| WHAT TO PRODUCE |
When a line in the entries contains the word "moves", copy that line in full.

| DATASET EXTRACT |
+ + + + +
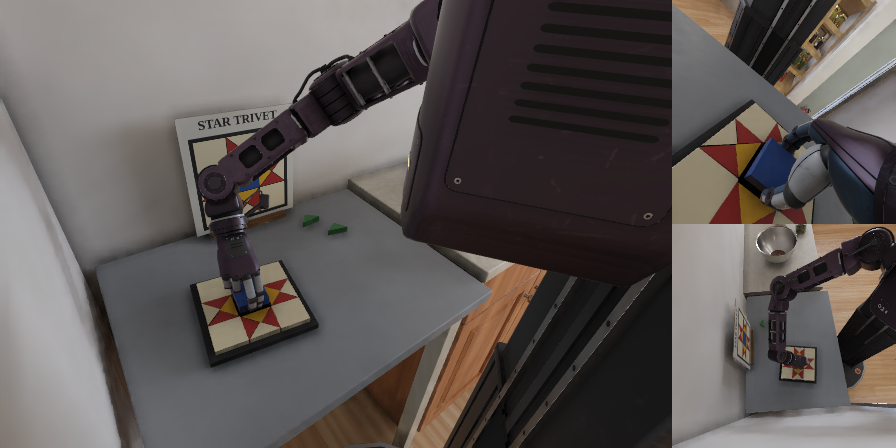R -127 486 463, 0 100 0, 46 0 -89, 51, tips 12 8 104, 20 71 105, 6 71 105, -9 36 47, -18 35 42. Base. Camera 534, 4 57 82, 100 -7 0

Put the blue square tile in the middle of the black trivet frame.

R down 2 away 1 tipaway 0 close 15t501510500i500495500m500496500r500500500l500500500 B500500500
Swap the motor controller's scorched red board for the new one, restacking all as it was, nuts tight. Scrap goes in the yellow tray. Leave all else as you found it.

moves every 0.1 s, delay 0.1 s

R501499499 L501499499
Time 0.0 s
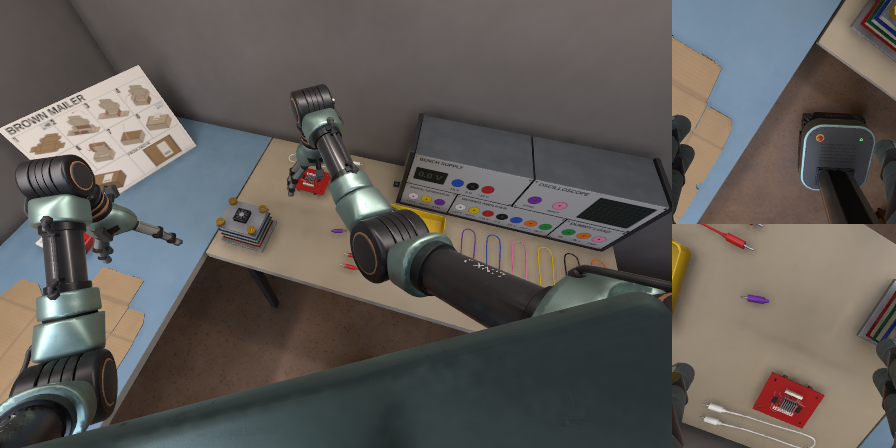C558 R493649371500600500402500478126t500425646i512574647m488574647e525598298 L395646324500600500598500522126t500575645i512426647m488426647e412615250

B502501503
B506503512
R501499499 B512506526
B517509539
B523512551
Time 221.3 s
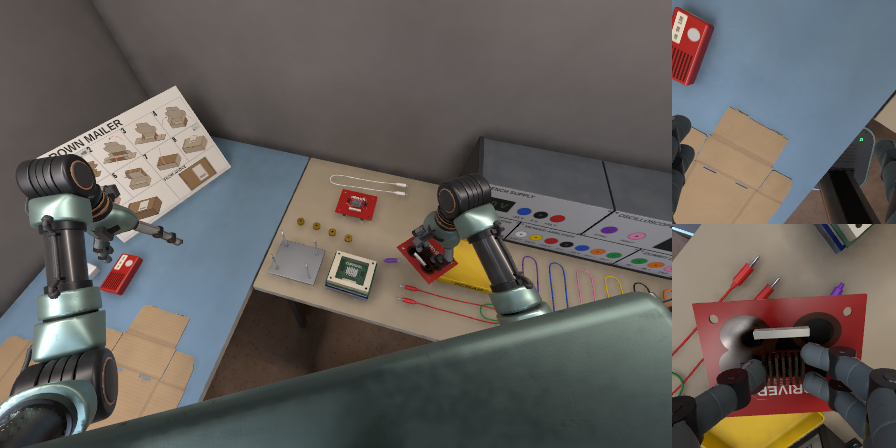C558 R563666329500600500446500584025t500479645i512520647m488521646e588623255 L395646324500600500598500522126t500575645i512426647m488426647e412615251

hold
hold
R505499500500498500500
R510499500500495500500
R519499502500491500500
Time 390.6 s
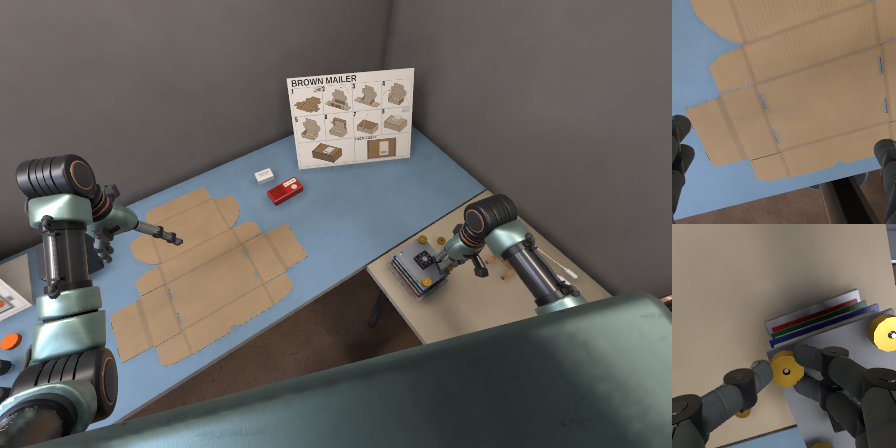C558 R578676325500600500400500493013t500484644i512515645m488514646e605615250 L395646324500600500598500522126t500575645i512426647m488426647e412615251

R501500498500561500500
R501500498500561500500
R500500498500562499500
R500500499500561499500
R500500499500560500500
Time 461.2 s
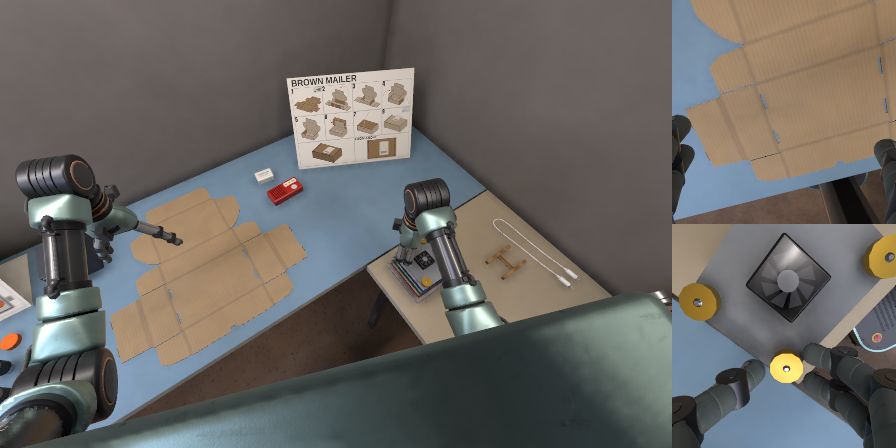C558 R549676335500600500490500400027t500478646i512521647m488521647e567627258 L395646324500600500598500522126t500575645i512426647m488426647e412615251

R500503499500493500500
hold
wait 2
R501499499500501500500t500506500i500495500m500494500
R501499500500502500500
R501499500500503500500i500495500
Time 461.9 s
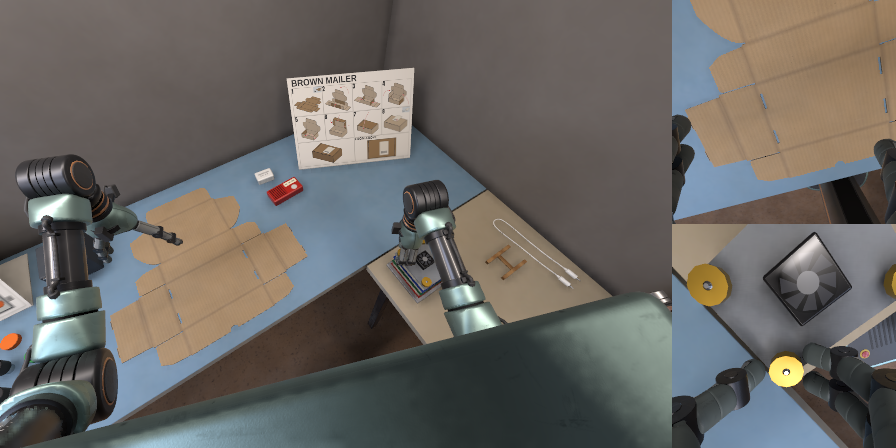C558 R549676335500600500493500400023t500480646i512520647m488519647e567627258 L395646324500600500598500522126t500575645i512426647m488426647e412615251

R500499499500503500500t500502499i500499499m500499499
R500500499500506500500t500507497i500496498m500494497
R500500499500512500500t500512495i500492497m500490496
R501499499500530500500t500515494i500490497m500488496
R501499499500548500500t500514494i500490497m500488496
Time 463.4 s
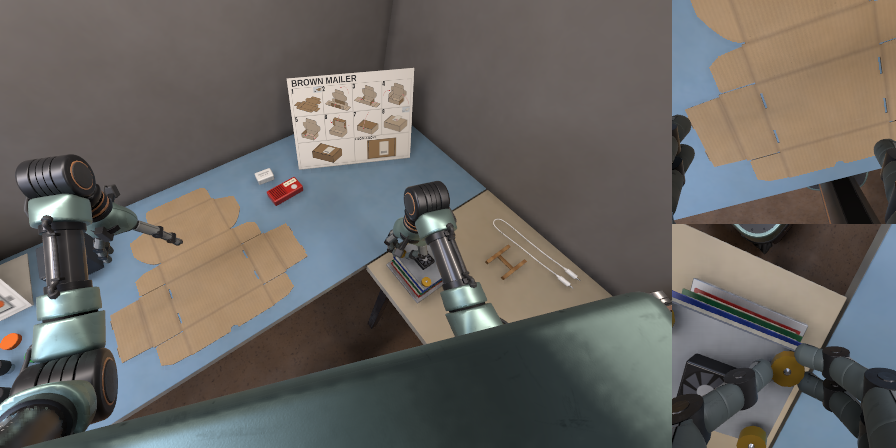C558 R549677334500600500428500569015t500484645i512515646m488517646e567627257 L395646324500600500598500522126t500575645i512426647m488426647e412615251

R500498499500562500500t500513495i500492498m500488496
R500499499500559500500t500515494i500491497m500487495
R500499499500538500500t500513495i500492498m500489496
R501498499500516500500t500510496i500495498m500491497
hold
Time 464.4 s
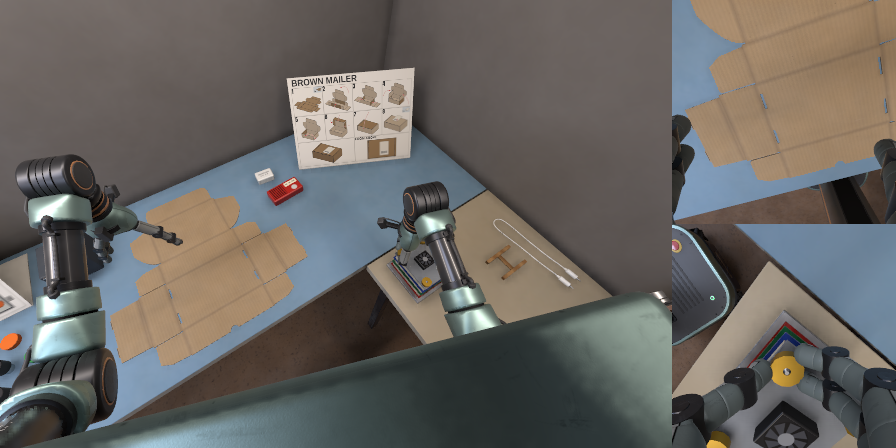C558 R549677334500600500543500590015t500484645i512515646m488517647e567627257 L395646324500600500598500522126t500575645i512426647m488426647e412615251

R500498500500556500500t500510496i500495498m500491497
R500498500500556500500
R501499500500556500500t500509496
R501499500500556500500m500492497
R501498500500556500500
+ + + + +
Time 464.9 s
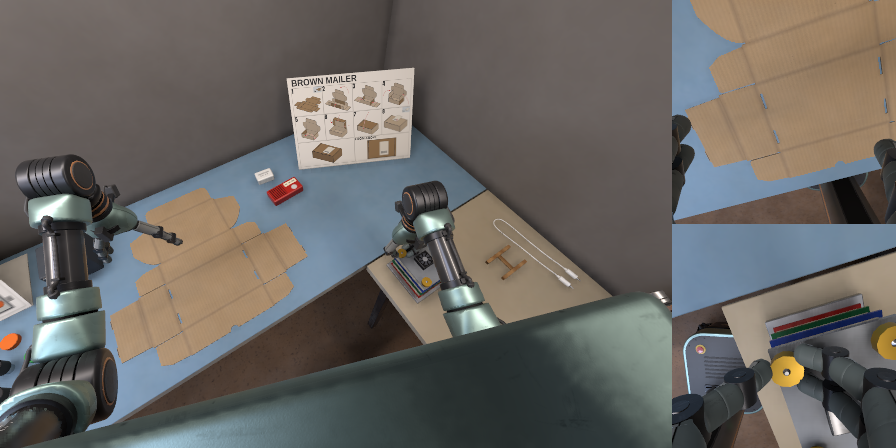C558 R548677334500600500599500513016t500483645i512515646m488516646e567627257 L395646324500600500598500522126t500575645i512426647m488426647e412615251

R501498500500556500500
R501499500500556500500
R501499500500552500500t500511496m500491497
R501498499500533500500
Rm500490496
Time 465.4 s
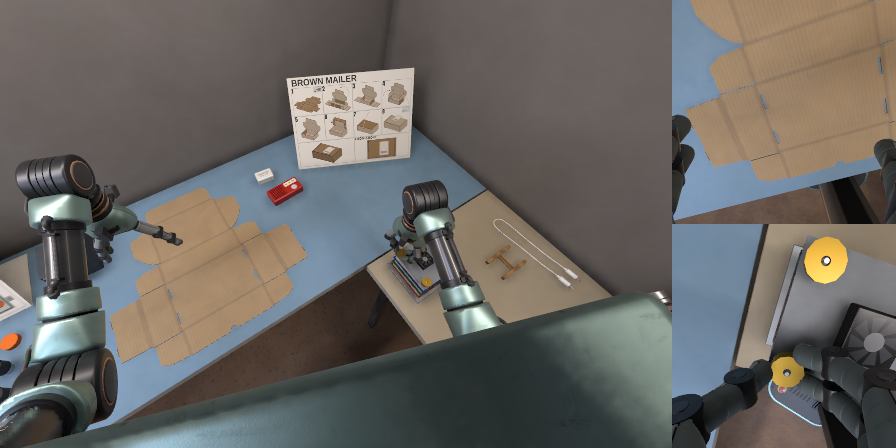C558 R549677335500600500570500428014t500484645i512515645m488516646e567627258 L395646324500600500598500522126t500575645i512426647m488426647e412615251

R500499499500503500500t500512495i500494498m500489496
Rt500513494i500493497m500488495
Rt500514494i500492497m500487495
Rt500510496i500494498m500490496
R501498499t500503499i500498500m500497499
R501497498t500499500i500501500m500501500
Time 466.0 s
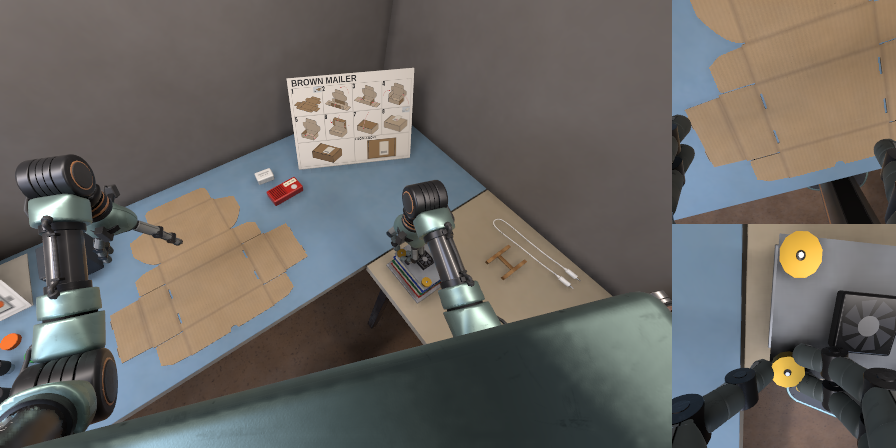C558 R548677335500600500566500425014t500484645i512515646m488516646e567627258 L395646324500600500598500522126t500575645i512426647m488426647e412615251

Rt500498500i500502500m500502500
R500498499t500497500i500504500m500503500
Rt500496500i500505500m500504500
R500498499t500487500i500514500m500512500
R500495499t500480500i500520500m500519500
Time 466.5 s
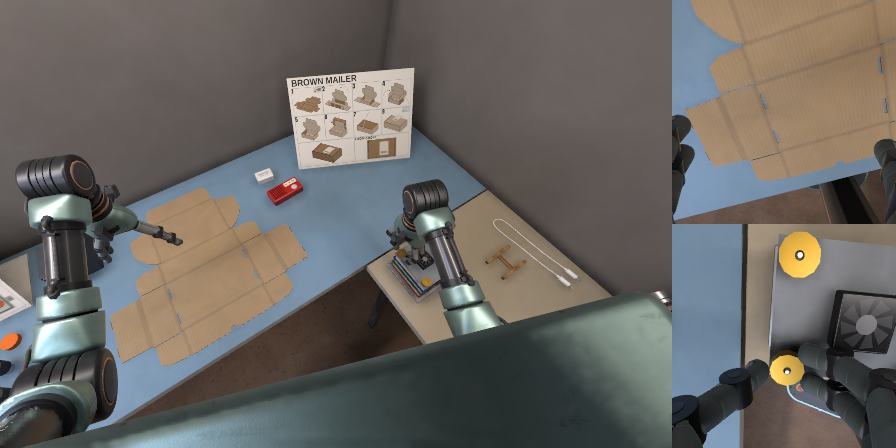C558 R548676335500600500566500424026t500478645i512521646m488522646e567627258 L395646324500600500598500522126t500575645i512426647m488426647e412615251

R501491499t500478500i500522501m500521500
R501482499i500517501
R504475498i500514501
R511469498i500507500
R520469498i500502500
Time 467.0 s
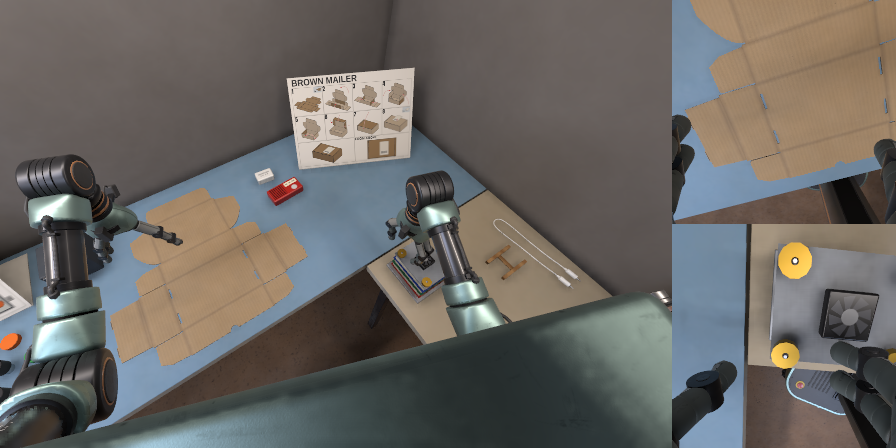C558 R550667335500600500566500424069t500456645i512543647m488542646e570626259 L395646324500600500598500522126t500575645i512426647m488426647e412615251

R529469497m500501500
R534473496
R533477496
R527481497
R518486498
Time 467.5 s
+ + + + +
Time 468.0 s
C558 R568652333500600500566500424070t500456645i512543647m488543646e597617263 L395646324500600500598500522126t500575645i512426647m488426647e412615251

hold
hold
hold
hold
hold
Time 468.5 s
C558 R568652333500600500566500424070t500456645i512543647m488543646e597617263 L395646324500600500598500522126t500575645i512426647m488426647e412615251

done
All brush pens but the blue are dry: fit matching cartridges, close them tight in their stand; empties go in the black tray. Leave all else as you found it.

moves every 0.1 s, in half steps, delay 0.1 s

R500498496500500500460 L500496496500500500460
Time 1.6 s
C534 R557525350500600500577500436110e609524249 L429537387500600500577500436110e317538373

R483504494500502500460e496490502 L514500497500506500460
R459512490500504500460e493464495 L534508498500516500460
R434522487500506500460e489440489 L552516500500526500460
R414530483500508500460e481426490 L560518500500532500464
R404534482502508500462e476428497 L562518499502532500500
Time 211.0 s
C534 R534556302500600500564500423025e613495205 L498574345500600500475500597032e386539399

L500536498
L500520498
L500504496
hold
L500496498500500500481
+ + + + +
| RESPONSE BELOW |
moves every 0.1 s, delay 0.1 s
moves every 0.1 s, in half steps, delay 0.1 s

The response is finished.